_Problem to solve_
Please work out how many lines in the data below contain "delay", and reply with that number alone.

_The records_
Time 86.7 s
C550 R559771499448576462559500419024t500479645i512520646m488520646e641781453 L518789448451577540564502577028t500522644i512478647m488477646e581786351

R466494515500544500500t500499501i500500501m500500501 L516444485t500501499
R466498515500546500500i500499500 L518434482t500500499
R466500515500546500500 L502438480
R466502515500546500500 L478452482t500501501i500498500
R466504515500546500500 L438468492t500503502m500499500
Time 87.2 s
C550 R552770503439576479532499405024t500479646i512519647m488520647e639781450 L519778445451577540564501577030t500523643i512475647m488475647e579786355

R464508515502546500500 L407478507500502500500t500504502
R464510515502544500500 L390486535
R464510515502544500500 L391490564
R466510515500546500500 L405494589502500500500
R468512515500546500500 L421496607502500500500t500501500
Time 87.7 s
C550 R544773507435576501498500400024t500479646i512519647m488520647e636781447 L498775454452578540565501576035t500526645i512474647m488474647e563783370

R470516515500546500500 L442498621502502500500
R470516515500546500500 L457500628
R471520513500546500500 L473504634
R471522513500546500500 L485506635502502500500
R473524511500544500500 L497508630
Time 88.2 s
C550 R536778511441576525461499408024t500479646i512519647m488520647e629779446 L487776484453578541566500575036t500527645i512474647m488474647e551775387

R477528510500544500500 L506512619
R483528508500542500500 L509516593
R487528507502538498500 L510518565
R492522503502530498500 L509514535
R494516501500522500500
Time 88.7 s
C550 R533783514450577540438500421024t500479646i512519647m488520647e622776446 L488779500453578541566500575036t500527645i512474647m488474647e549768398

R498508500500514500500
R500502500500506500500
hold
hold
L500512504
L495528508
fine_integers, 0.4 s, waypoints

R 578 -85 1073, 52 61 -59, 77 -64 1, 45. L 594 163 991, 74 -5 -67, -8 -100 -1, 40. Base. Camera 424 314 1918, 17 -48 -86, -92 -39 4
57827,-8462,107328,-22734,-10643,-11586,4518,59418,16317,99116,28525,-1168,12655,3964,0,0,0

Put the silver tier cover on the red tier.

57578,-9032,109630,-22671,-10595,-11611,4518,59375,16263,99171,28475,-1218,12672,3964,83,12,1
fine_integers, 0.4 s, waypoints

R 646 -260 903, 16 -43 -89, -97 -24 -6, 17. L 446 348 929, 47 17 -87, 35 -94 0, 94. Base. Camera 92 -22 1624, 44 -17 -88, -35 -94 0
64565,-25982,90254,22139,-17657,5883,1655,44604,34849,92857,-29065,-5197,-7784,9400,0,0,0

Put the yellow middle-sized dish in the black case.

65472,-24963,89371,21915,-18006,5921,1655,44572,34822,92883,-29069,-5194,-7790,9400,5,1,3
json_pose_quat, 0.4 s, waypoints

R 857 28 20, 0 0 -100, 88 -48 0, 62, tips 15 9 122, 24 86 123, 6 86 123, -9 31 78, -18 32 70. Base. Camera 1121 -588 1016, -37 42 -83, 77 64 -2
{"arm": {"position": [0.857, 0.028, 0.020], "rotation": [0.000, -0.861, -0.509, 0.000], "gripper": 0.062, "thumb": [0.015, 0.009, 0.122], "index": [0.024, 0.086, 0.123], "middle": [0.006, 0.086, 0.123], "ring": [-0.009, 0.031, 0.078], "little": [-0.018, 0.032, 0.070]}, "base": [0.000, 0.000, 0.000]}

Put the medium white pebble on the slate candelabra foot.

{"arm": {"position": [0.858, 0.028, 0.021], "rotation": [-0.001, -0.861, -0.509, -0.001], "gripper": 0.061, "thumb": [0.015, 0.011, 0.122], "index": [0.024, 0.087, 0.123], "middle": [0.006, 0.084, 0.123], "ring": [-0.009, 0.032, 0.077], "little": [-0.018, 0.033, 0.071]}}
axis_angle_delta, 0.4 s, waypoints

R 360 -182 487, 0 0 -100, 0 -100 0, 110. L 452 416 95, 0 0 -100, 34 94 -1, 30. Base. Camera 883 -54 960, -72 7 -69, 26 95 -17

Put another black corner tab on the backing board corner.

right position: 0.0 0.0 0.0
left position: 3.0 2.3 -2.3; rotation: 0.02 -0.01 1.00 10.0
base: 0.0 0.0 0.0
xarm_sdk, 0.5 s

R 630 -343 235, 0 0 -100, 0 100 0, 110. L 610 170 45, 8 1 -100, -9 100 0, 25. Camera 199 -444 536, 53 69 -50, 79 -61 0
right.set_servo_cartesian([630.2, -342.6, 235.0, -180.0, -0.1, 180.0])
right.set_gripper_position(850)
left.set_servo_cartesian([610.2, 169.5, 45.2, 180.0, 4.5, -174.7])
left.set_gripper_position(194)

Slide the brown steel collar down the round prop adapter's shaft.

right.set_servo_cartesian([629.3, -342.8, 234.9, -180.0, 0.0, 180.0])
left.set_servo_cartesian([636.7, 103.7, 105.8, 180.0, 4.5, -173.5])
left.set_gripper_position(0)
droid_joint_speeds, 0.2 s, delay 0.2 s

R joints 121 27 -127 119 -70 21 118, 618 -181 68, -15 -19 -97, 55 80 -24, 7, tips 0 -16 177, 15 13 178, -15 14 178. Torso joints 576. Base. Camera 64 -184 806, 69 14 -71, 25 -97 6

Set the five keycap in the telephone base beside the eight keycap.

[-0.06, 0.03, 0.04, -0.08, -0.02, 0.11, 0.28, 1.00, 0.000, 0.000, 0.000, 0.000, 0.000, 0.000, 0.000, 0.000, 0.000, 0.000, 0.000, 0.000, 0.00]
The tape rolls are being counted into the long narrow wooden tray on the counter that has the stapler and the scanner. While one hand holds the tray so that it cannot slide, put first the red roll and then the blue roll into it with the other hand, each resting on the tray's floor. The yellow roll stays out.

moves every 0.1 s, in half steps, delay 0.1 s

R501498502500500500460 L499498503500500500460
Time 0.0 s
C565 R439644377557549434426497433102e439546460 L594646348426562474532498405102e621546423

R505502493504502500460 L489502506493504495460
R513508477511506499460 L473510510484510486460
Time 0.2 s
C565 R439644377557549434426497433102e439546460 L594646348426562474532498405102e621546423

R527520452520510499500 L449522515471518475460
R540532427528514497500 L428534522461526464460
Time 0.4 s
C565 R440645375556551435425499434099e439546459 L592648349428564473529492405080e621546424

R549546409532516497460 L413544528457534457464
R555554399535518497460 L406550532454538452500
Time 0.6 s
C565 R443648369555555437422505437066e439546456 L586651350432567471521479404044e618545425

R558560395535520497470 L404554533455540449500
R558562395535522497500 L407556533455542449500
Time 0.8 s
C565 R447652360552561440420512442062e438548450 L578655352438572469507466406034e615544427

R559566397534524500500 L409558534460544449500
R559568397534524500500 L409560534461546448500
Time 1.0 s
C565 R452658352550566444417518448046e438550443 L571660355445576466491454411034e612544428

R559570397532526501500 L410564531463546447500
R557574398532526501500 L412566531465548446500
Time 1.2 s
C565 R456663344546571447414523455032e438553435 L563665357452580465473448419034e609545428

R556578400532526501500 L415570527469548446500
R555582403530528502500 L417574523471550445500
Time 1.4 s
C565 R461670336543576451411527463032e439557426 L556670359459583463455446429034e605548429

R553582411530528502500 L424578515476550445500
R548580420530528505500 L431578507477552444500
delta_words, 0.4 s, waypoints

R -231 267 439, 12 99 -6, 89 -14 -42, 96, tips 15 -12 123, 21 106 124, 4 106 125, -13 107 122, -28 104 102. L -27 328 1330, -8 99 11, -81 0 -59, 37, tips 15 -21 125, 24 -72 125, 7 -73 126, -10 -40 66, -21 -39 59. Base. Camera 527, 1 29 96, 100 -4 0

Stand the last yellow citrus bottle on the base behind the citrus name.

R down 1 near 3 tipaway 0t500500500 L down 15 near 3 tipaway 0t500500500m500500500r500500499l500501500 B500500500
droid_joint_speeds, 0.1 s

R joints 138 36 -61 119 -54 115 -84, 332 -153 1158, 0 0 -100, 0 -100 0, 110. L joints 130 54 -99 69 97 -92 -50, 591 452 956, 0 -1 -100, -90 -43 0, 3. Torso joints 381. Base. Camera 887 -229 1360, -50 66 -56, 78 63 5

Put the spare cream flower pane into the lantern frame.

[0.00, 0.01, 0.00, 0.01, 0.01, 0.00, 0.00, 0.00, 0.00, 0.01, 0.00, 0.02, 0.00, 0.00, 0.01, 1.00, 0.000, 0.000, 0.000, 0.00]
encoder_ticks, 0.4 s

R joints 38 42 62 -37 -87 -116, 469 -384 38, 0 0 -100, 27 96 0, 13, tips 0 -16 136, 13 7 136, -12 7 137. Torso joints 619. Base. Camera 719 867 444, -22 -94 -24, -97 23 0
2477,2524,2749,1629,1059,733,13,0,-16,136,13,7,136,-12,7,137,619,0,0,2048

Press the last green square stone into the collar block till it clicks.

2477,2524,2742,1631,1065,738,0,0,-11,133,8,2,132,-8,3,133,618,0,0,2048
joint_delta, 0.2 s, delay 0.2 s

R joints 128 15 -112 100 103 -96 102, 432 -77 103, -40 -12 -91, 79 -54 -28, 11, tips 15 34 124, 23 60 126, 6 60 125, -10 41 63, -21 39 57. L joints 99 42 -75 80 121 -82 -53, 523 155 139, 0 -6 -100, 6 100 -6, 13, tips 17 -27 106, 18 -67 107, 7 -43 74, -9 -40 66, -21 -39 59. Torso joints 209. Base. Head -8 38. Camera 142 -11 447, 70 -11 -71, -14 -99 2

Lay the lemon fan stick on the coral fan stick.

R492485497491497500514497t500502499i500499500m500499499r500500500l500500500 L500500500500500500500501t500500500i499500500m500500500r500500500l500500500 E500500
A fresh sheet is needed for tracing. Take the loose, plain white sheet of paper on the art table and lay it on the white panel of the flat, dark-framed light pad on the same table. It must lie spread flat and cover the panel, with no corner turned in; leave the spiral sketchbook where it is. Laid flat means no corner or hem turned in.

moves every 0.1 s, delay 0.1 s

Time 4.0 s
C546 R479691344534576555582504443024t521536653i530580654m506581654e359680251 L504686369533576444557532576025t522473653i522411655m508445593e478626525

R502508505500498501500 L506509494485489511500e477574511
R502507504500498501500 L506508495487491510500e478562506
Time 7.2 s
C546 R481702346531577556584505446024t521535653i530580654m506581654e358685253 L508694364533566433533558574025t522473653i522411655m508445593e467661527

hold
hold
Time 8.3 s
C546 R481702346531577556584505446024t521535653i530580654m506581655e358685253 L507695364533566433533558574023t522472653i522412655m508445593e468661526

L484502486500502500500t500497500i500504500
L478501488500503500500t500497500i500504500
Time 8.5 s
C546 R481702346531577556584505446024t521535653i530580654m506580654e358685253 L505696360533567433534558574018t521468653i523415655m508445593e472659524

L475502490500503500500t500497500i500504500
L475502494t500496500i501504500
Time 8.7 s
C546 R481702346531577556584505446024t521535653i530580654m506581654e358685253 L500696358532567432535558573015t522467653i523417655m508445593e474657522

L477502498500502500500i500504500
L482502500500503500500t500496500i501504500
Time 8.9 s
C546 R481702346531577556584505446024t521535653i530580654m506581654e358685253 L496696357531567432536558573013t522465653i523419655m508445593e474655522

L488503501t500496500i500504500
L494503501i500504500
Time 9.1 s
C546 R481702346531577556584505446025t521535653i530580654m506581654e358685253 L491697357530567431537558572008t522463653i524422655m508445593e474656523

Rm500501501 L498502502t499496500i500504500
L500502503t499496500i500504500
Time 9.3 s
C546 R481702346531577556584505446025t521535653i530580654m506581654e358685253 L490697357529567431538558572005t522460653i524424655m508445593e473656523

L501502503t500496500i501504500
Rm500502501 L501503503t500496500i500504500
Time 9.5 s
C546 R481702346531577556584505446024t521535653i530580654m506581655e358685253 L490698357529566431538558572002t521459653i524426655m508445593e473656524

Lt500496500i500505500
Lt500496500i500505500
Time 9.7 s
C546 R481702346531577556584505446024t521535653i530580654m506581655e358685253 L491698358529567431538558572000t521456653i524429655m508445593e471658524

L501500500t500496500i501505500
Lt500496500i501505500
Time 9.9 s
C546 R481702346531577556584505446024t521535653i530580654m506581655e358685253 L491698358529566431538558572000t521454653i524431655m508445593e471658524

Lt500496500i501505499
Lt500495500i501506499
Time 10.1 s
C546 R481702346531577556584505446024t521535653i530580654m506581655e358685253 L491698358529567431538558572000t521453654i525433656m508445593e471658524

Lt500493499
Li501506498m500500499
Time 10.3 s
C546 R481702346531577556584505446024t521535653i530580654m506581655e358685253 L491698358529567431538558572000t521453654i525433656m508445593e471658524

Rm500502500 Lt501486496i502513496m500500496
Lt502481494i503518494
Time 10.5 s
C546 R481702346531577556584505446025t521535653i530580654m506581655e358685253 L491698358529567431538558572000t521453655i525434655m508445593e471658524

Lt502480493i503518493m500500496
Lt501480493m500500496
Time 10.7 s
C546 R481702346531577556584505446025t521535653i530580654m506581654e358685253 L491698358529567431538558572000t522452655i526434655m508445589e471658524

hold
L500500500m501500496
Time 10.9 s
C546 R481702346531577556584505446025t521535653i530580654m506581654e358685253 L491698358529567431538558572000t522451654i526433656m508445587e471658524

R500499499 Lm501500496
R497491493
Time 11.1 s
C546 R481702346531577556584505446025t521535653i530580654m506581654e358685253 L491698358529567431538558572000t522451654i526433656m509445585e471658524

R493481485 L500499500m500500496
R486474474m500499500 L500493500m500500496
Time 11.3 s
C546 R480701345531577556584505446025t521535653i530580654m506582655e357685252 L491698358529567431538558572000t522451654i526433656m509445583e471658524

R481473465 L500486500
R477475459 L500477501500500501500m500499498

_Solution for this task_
4